Her mother, Rose’s, parents: Rabbi Milton and Malcha Bachman of Odessa sent their seven children to America from 1904-1920 to escape Russian pograms. Her father, Samuel Chesky of Kiev, became Samuel Chessin at Ellis Island, marrying Rose in 1912.

After Milton died of polio, Anne was born: July 22, 1917. Her father pushed a candy cart while her mother took in laundry. Anne loved music and photograph­y, so they saved to buy her a piano and at 16, people gathered at the street window on 84th Street in Manhattan to hear her play. Her parents bought her a camera and she learned to develop in black and white. She went to Hebrew School, unusual for a girl, and after challengin­g the Rabbi about eating pork, was politely asked not to return.

In 1931, she entered Hunter High, graduating from the College in 1939, and at her 80th Reunion, as the oldest alum, she sat at the President’s table. She ballroom danced, worked at Willoughby’s Camera store, and was a secretary for a lawyer who was so mean, she said, that when she saved enough to take a trip to Europe, she left her job on a Friday, boarded the Ile de

France and sent her boss a card saying: “Having a wonderful time, I quit,” traveling Europe for five months on her own!

When she hit it off with Robert Adams McKelvey at a Catskills resort, he asked if she needed a ride to Manhattan and she went with him, leaving her Studebaker in the parking lot. At nearly 41, she married him, settled in Greenwich and raised three daughters: Lori Anne, Wendy Lynne and Sandra Lee.
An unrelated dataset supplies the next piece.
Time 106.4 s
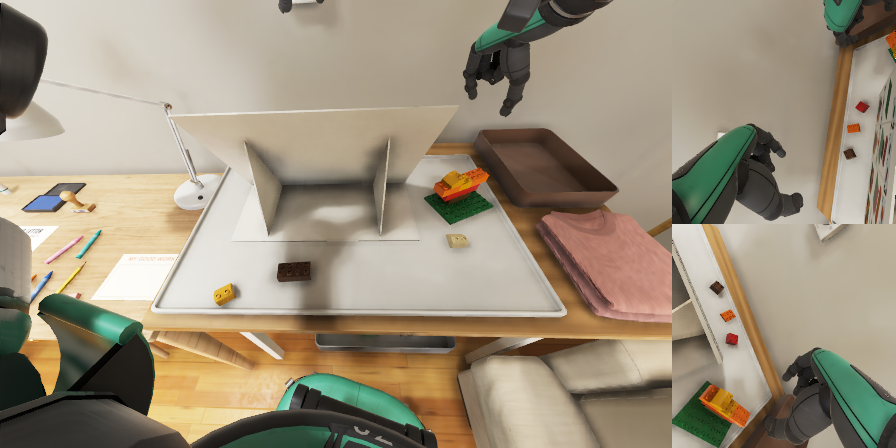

She shared her love of music, photograph­y, ballet, gardening; squeezing fresh orange juice every morning, making sandwiches with whole wheat bread, caring for 5 dogs, 8 cats, 50 chickens and a skunk; drove to music lessons, dance and drama rehearsals, parttime jobs and started a dog walking business after our father died when we were in college. She encouraged our dreams and that we stay close as sisters. And after losing her right eye, she used a magnifier to read with the periphery of her left eye, amblyopic since birth.

She’ll be missed by her daughters, and wonderful aides: Helen Perry, Sharon Gannon, Nadine Soloman and Laura Siddi. But, we were all able to say good bye, thanks to the compassion­ate staff at Greenwich Hospital, especially Dr. Lieu, who suited us up to be with her in her final days.
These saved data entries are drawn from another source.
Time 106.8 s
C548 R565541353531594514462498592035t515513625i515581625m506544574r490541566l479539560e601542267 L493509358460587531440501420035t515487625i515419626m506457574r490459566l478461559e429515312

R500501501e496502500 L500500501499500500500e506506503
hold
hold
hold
She leaves three sons-inlaw: Vincent Urbanowski, who shared her love of photograph­y and music, Aaron Freimark, whose computer help she relied on, and Aldo Medeiros, who built her a handicappe­d bathroom that helped her in her later years. Grandchild­ren: Vincent Robert Urbanowski (25), Joia Miko McKelvey (17), Robert Justin Freimark (14); and step-grandson Oscar Medeiros (24).
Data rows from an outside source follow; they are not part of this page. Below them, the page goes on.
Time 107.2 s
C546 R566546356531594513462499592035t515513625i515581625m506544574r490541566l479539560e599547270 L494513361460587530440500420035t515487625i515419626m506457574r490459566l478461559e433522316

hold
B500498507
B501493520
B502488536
She’ll be remembered in the little, but profound ways she touched us with her spirit, kindness and love. Her ashes will be interred on Sunday, May 22 with her husband, Robert’s, at the Little Dutch Reform Church in Claverack, New York; with her greatest achievemen­t being that she lived a life where she could say at the end, as she left, that “Yesterday was wonderful.”